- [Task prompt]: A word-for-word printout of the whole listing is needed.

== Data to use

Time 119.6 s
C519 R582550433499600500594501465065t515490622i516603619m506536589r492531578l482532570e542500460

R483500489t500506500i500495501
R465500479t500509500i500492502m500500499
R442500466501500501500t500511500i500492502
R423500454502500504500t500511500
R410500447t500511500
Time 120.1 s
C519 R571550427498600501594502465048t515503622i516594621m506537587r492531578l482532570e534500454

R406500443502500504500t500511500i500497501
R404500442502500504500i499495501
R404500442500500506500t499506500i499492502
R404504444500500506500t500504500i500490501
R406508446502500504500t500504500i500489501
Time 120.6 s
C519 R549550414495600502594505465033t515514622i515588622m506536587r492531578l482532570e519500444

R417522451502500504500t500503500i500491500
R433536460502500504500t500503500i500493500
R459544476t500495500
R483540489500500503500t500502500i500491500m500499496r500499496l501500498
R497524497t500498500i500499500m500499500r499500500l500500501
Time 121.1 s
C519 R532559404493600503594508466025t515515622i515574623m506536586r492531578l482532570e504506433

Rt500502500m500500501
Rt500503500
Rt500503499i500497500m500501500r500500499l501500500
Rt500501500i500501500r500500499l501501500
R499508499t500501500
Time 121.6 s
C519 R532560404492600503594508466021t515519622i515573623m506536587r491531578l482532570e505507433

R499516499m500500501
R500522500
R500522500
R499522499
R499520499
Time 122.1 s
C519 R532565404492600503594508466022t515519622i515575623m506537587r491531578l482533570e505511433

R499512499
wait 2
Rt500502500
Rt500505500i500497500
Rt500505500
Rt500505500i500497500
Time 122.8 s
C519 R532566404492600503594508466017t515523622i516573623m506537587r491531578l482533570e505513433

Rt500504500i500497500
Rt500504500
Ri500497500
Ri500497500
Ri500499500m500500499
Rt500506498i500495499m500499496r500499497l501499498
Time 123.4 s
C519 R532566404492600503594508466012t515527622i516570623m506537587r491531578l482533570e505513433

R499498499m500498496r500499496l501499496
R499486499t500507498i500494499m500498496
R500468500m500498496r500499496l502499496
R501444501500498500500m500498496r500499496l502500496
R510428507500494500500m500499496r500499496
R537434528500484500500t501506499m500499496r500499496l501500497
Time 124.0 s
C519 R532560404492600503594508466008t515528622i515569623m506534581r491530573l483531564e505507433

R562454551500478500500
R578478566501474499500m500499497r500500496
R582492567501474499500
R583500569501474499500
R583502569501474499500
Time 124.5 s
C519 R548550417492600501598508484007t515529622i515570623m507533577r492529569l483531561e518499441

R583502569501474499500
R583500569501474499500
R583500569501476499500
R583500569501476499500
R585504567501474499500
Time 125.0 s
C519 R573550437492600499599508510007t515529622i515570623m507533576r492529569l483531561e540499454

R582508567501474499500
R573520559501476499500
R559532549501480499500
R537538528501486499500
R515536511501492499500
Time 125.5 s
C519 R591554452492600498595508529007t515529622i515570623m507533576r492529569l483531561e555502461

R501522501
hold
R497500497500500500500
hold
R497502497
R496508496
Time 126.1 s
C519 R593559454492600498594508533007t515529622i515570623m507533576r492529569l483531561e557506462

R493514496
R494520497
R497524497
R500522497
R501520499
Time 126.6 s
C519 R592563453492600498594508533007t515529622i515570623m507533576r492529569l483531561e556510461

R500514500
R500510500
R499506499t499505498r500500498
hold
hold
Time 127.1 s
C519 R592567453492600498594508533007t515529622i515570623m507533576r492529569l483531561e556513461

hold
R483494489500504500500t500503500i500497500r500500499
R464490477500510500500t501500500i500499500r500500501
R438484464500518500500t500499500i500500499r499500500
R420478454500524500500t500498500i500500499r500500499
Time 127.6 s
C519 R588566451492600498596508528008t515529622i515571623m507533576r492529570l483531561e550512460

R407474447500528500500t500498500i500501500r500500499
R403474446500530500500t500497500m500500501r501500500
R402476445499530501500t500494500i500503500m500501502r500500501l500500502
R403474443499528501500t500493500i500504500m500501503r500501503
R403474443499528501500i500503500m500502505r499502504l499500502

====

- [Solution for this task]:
Time 119.6 s
C519 R582550433499600500594501465065t515490622i516603619m506536589r492531578l482532570e542500460

R483500489t500506500i500495501
R465500479t500509500i500492502m500500499
R442500466501500501500t500511500i500492502
R423500454502500504500t500511500
R410500447t500511500
Time 120.1 s
C519 R571550427498600501594502465048t515503622i516594621m506537587r492531578l482532570e534500454

R406500443502500504500t500511500i500497501
R404500442502500504500i499495501
R404500442500500506500t499506500i499492502
R404504444500500506500t500504500i500490501
R406508446502500504500t500504500i500489501
Time 120.6 s
C519 R549550414495600502594505465033t515514622i515588622m506536587r492531578l482532570e519500444

R417522451502500504500t500503500i500491500
R433536460502500504500t500503500i500493500
R459544476t500495500
R483540489500500503500t500502500i500491500m500499496r500499496l501500498
R497524497t500498500i500499500m500499500r499500500l500500501
Time 121.1 s
C519 R532559404493600503594508466025t515515622i515574623m506536586r492531578l482532570e504506433

Rt500502500m500500501
Rt500503500
Rt500503499i500497500m500501500r500500499l501500500
Rt500501500i500501500r500500499l501501500
R499508499t500501500
Time 121.6 s
C519 R532560404492600503594508466021t515519622i515573623m506536587r491531578l482532570e505507433

R499516499m500500501
R500522500
R500522500
R499522499
R499520499
Time 122.1 s
C519 R532565404492600503594508466022t515519622i515575623m506537587r491531578l482533570e505511433

R499512499
wait 2
Rt500502500
Rt500505500i500497500
Rt500505500
Rt500505500i500497500
Time 122.8 s
C519 R532566404492600503594508466017t515523622i516573623m506537587r491531578l482533570e505513433

Rt500504500i500497500
Rt500504500
Ri500497500
Ri500497500
Ri500499500m500500499
Rt500506498i500495499m500499496r500499497l501499498
Time 123.4 s
C519 R532566404492600503594508466012t515527622i516570623m506537587r491531578l482533570e505513433

R499498499m500498496r500499496l501499496
R499486499t500507498i500494499m500498496
R500468500m500498496r500499496l502499496
R501444501500498500500m500498496r500499496l502500496
R510428507500494500500m500499496r500499496
R537434528500484500500t501506499m500499496r500499496l501500497
Time 124.0 s
C519 R532560404492600503594508466008t515528622i515569623m506534581r491530573l483531564e505507433

R562454551500478500500
R578478566501474499500m500499497r500500496
R582492567501474499500
R583500569501474499500
R583502569501474499500
Time 124.5 s
C519 R548550417492600501598508484007t515529622i515570623m507533577r492529569l483531561e518499441

R583502569501474499500
R583500569501474499500
R583500569501476499500
R583500569501476499500
R585504567501474499500
Time 125.0 s
C519 R573550437492600499599508510007t515529622i515570623m507533576r492529569l483531561e540499454

R582508567501474499500
R573520559501476499500
R559532549501480499500
R537538528501486499500
R515536511501492499500
Time 125.5 s
C519 R591554452492600498595508529007t515529622i515570623m507533576r492529569l483531561e555502461

R501522501
hold
R497500497500500500500
hold
R497502497
R496508496
Time 126.1 s
C519 R593559454492600498594508533007t515529622i515570623m507533576r492529569l483531561e557506462

R493514496
R494520497
R497524497
R500522497
R501520499
Time 126.6 s
C519 R592563453492600498594508533007t515529622i515570623m507533576r492529569l483531561e556510461

R500514500
R500510500
R499506499t499505498r500500498
hold
hold
Time 127.1 s
C519 R592567453492600498594508533007t515529622i515570623m507533576r492529569l483531561e556513461

hold
R483494489500504500500t500503500i500497500r500500499
R464490477500510500500t501500500i500499500r500500501
R438484464500518500500t500499500i500500499r499500500
R420478454500524500500t500498500i500500499r500500499
Time 127.6 s
C519 R588566451492600498596508528008t515529622i515571623m507533576r492529570l483531561e550512460

R407474447500528500500t500498500i500501500r500500499
R403474446500530500500t500497500m500500501r501500500
R402476445499530501500t500494500i500503500m500501502r500500501l500500502
R403474443499528501500t500493500i500504500m500501503r500501503
R403474443499528501500i500503500m500502505r499502504l499500502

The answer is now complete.